I continued the steps recommended on Digital Ocean so password authentication is disabled, only SSH key pairs work.  I have a key for root, and a key for ubuntu.   The purpose of the exercise was to use an account that requires sudo for any system-altering commands (which most are when installing various platforms).

More later, I’m going out to buy some green hair dye.

LLL and Updates!

(Didn’t keep this up, I’m afraid.  Old news.  Nothing to see here.)  Blogging about geeking is going to be less frequent, as I devote my extra-curricular geeking to Linux Learners NorthWest or Linux Learners Lancs, which ever name I settle on.  The first meet will be two weeks on Wednesday, 11th October 2017.  I’m working on the website and first meet content this weekend.
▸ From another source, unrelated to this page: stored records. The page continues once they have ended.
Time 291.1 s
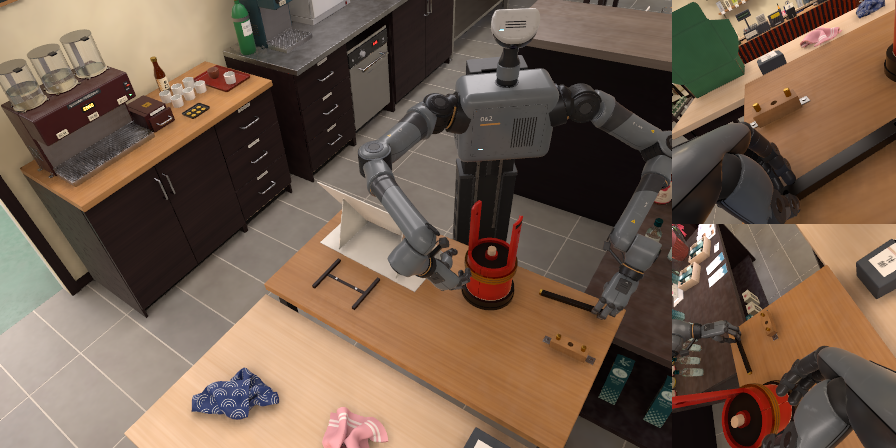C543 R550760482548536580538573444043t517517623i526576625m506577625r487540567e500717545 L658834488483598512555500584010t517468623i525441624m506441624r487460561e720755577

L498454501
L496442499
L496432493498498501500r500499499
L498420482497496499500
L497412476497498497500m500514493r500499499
I like how Linux Learners Lancs rolls along the lips à la alliteration of ells.  And it abbreviates to LLL too.  Northwest is a little more inclusive for Cheshire, Merseyside and Greater Manchester but people should only feel restricted by how fay they will travel.  I always thought of Yorkshire as being an eastern collection of counties, but did you know that the most western part of North Yorkshire is as far west as the most western part of Blackburn with Darwen?  And only ten miles from Morecambe Bay?

If I go for Linux Learners NorthWest, I’d need to register another domain, for the cost of a take-away pizza.

So anyway, open to all 😃.  Come from Windermere, Sheffield or Wrexham if you can be bothered!

Last night I upgraded WordPress.  It tried to upgrade automatically from 4.5.1 to 4.5.2 (I think they) but failed because my permission settings were too tight.  I like how it tells you which files it couldn’t change during the failed upgrade, so you can correct them.  One thing that flummoxed me briefly was WordPress asking for ftp settings on one of them and not on others (I run three presently, but only this one with any real content as yet).  The reason for this was, my WordPress config file didn’t have a particular command set so it assumed my WordPress files and my Operating System were in different locations.  Hence, WordPress was configured to be updated by ftp, or some such nonsense.  I have ftp disabled on my server anyway by having never opened the ports.  So far, it has only ever needed to fetch files by http, and if necessary, I can SSH files up to it, or even go via NextCloud.

Back-ups were made by means of Amazon’s virtual server system.  A single snapshot was taken of the OS partition (I have three partitions, OS with home folder and websites, NextCloud data and swap).